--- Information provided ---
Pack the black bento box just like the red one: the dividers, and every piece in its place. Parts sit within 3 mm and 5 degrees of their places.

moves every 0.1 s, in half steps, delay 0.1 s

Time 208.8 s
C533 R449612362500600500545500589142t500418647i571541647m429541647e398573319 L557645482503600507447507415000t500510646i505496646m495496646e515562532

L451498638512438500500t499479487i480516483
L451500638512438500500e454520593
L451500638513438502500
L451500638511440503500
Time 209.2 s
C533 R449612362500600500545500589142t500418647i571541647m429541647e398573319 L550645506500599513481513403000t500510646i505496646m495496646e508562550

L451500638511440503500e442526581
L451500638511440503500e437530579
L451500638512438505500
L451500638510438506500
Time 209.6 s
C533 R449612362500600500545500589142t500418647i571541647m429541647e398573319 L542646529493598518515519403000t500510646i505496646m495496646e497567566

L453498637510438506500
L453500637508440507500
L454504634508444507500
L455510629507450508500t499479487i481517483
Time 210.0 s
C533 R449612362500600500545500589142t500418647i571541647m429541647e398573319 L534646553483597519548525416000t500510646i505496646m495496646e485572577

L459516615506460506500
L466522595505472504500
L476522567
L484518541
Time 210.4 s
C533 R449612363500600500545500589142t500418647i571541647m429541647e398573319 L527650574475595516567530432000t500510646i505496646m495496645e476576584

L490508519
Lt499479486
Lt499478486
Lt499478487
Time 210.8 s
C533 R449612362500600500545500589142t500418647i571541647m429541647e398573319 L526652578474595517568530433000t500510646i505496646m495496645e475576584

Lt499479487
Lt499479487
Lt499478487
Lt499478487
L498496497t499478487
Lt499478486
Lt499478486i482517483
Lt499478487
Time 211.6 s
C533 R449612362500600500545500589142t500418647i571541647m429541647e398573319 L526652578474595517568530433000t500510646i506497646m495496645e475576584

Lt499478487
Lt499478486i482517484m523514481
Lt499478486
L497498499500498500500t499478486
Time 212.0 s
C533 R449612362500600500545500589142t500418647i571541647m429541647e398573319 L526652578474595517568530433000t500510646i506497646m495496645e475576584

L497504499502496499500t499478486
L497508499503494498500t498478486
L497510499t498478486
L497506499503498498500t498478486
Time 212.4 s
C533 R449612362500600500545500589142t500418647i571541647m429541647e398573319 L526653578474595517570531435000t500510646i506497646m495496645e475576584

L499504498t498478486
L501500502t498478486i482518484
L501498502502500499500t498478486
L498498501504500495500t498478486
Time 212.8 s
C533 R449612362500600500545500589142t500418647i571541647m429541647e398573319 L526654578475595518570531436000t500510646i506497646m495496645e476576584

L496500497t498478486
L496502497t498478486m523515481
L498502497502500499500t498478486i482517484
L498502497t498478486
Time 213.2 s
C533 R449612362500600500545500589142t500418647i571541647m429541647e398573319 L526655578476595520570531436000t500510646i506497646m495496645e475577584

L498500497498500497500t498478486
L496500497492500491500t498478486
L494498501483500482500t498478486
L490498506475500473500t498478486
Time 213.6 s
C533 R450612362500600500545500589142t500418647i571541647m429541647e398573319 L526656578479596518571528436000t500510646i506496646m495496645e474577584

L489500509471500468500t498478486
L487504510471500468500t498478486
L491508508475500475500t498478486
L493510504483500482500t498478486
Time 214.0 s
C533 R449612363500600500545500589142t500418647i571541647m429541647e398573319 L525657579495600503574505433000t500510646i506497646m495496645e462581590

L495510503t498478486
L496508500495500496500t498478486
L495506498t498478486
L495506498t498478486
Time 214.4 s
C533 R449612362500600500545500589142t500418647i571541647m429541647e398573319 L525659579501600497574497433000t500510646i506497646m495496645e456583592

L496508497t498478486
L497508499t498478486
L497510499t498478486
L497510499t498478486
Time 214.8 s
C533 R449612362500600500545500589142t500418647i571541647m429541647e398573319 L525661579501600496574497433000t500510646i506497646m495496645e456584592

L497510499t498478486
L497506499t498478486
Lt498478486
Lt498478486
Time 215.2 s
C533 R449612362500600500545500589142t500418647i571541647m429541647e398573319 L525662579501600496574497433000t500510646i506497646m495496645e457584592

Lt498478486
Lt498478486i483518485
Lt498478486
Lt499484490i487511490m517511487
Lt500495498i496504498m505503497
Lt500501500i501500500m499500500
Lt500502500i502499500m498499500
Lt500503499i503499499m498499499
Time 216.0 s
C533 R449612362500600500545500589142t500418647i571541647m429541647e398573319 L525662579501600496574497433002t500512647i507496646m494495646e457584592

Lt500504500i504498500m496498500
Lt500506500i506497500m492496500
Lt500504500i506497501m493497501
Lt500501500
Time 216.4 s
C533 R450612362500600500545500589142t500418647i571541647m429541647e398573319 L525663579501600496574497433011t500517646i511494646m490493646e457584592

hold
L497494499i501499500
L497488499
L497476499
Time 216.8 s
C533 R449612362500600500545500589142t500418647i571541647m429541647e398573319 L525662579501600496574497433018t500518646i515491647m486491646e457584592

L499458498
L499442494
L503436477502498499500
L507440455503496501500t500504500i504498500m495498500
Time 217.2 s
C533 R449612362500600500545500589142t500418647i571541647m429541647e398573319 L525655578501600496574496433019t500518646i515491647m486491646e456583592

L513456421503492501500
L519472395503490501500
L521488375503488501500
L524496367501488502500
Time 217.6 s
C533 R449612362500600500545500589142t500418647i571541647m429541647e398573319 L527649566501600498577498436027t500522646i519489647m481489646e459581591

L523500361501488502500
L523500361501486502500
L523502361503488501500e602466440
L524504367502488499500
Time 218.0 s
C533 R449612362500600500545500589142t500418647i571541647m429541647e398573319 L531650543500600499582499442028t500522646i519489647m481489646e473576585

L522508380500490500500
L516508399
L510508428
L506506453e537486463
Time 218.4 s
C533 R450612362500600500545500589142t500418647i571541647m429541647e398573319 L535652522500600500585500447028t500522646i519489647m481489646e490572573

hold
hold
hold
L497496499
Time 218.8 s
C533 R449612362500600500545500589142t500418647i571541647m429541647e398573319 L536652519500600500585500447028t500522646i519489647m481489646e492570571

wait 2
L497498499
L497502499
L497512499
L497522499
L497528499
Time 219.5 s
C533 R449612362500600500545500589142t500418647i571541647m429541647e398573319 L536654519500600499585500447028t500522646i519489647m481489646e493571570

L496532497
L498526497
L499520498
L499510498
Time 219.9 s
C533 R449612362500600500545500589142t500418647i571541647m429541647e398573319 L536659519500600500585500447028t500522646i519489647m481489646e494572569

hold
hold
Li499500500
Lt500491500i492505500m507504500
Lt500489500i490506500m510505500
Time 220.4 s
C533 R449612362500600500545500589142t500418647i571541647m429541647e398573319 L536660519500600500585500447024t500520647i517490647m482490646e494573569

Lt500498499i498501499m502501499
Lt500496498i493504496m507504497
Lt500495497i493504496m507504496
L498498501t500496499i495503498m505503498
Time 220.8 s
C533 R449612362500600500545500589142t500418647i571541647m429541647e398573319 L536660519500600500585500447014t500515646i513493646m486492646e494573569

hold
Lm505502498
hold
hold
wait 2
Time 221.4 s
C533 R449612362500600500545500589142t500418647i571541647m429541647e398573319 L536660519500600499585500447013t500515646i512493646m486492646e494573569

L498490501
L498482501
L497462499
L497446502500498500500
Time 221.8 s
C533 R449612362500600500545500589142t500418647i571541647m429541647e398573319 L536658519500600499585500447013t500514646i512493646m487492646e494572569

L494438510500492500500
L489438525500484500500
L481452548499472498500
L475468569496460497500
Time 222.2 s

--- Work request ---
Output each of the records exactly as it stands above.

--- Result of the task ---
Pack the black bento box just like the red one: the dividers, and every piece in its place. Parts sit within 3 mm and 5 degrees of their places.

moves every 0.1 s, in half steps, delay 0.1 s

Time 208.8 s
C533 R449612362500600500545500589142t500418647i571541647m429541647e398573319 L557645482503600507447507415000t500510646i505496646m495496646e515562532

L451498638512438500500t499479487i480516483
L451500638512438500500e454520593
L451500638513438502500
L451500638511440503500
Time 209.2 s
C533 R449612362500600500545500589142t500418647i571541647m429541647e398573319 L550645506500599513481513403000t500510646i505496646m495496646e508562550

L451500638511440503500e442526581
L451500638511440503500e437530579
L451500638512438505500
L451500638510438506500
Time 209.6 s
C533 R449612362500600500545500589142t500418647i571541647m429541647e398573319 L542646529493598518515519403000t500510646i505496646m495496646e497567566

L453498637510438506500
L453500637508440507500
L454504634508444507500
L455510629507450508500t499479487i481517483
Time 210.0 s
C533 R449612362500600500545500589142t500418647i571541647m429541647e398573319 L534646553483597519548525416000t500510646i505496646m495496646e485572577

L459516615506460506500
L466522595505472504500
L476522567
L484518541
Time 210.4 s
C533 R449612363500600500545500589142t500418647i571541647m429541647e398573319 L527650574475595516567530432000t500510646i505496646m495496645e476576584

L490508519
Lt499479486
Lt499478486
Lt499478487
Time 210.8 s
C533 R449612362500600500545500589142t500418647i571541647m429541647e398573319 L526652578474595517568530433000t500510646i505496646m495496645e475576584

Lt499479487
Lt499479487
Lt499478487
Lt499478487
L498496497t499478487
Lt499478486
Lt499478486i482517483
Lt499478487
Time 211.6 s
C533 R449612362500600500545500589142t500418647i571541647m429541647e398573319 L526652578474595517568530433000t500510646i506497646m495496645e475576584

Lt499478487
Lt499478486i482517484m523514481
Lt499478486
L497498499500498500500t499478486
Time 212.0 s
C533 R449612362500600500545500589142t500418647i571541647m429541647e398573319 L526652578474595517568530433000t500510646i506497646m495496645e475576584

L497504499502496499500t499478486
L497508499503494498500t498478486
L497510499t498478486
L497506499503498498500t498478486
Time 212.4 s
C533 R449612362500600500545500589142t500418647i571541647m429541647e398573319 L526653578474595517570531435000t500510646i506497646m495496645e475576584

L499504498t498478486
L501500502t498478486i482518484
L501498502502500499500t498478486
L498498501504500495500t498478486
Time 212.8 s
C533 R449612362500600500545500589142t500418647i571541647m429541647e398573319 L526654578475595518570531436000t500510646i506497646m495496645e476576584

L496500497t498478486
L496502497t498478486m523515481
L498502497502500499500t498478486i482517484
L498502497t498478486
Time 213.2 s
C533 R449612362500600500545500589142t500418647i571541647m429541647e398573319 L526655578476595520570531436000t500510646i506497646m495496645e475577584

L498500497498500497500t498478486
L496500497492500491500t498478486
L494498501483500482500t498478486
L490498506475500473500t498478486
Time 213.6 s
C533 R450612362500600500545500589142t500418647i571541647m429541647e398573319 L526656578479596518571528436000t500510646i506496646m495496645e474577584

L489500509471500468500t498478486
L487504510471500468500t498478486
L491508508475500475500t498478486
L493510504483500482500t498478486
Time 214.0 s
C533 R449612363500600500545500589142t500418647i571541647m429541647e398573319 L525657579495600503574505433000t500510646i506497646m495496645e462581590

L495510503t498478486
L496508500495500496500t498478486
L495506498t498478486
L495506498t498478486
Time 214.4 s
C533 R449612362500600500545500589142t500418647i571541647m429541647e398573319 L525659579501600497574497433000t500510646i506497646m495496645e456583592

L496508497t498478486
L497508499t498478486
L497510499t498478486
L497510499t498478486
Time 214.8 s
C533 R449612362500600500545500589142t500418647i571541647m429541647e398573319 L525661579501600496574497433000t500510646i506497646m495496645e456584592

L497510499t498478486
L497506499t498478486
Lt498478486
Lt498478486
Time 215.2 s
C533 R449612362500600500545500589142t500418647i571541647m429541647e398573319 L525662579501600496574497433000t500510646i506497646m495496645e457584592

Lt498478486
Lt498478486i483518485
Lt498478486
Lt499484490i487511490m517511487
Lt500495498i496504498m505503497
Lt500501500i501500500m499500500
Lt500502500i502499500m498499500
Lt500503499i503499499m498499499
Time 216.0 s
C533 R449612362500600500545500589142t500418647i571541647m429541647e398573319 L525662579501600496574497433002t500512647i507496646m494495646e457584592

Lt500504500i504498500m496498500
Lt500506500i506497500m492496500
Lt500504500i506497501m493497501
Lt500501500
Time 216.4 s
C533 R450612362500600500545500589142t500418647i571541647m429541647e398573319 L525663579501600496574497433011t500517646i511494646m490493646e457584592

hold
L497494499i501499500
L497488499
L497476499
Time 216.8 s
C533 R449612362500600500545500589142t500418647i571541647m429541647e398573319 L525662579501600496574497433018t500518646i515491647m486491646e457584592

L499458498
L499442494
L503436477502498499500
L507440455503496501500t500504500i504498500m495498500
Time 217.2 s
C533 R449612362500600500545500589142t500418647i571541647m429541647e398573319 L525655578501600496574496433019t500518646i515491647m486491646e456583592

L513456421503492501500
L519472395503490501500
L521488375503488501500
L524496367501488502500
Time 217.6 s
C533 R449612362500600500545500589142t500418647i571541647m429541647e398573319 L527649566501600498577498436027t500522646i519489647m481489646e459581591

L523500361501488502500
L523500361501486502500
L523502361503488501500e602466440
L524504367502488499500
Time 218.0 s
C533 R449612362500600500545500589142t500418647i571541647m429541647e398573319 L531650543500600499582499442028t500522646i519489647m481489646e473576585

L522508380500490500500
L516508399
L510508428
L506506453e537486463
Time 218.4 s
C533 R450612362500600500545500589142t500418647i571541647m429541647e398573319 L535652522500600500585500447028t500522646i519489647m481489646e490572573

hold
hold
hold
L497496499
Time 218.8 s
C533 R449612362500600500545500589142t500418647i571541647m429541647e398573319 L536652519500600500585500447028t500522646i519489647m481489646e492570571

wait 2
L497498499
L497502499
L497512499
L497522499
L497528499
Time 219.5 s
C533 R449612362500600500545500589142t500418647i571541647m429541647e398573319 L536654519500600499585500447028t500522646i519489647m481489646e493571570

L496532497
L498526497
L499520498
L499510498
Time 219.9 s
C533 R449612362500600500545500589142t500418647i571541647m429541647e398573319 L536659519500600500585500447028t500522646i519489647m481489646e494572569

hold
hold
Li499500500
Lt500491500i492505500m507504500
Lt500489500i490506500m510505500
Time 220.4 s
C533 R449612362500600500545500589142t500418647i571541647m429541647e398573319 L536660519500600500585500447024t500520647i517490647m482490646e494573569

Lt500498499i498501499m502501499
Lt500496498i493504496m507504497
Lt500495497i493504496m507504496
L498498501t500496499i495503498m505503498
Time 220.8 s
C533 R449612362500600500545500589142t500418647i571541647m429541647e398573319 L536660519500600500585500447014t500515646i513493646m486492646e494573569

hold
Lm505502498
hold
hold
wait 2
Time 221.4 s
C533 R449612362500600500545500589142t500418647i571541647m429541647e398573319 L536660519500600499585500447013t500515646i512493646m486492646e494573569

L498490501
L498482501
L497462499
L497446502500498500500
Time 221.8 s
C533 R449612362500600500545500589142t500418647i571541647m429541647e398573319 L536658519500600499585500447013t500514646i512493646m487492646e494572569

L494438510500492500500
L489438525500484500500
L481452548499472498500
L475468569496460497500
Time 222.2 s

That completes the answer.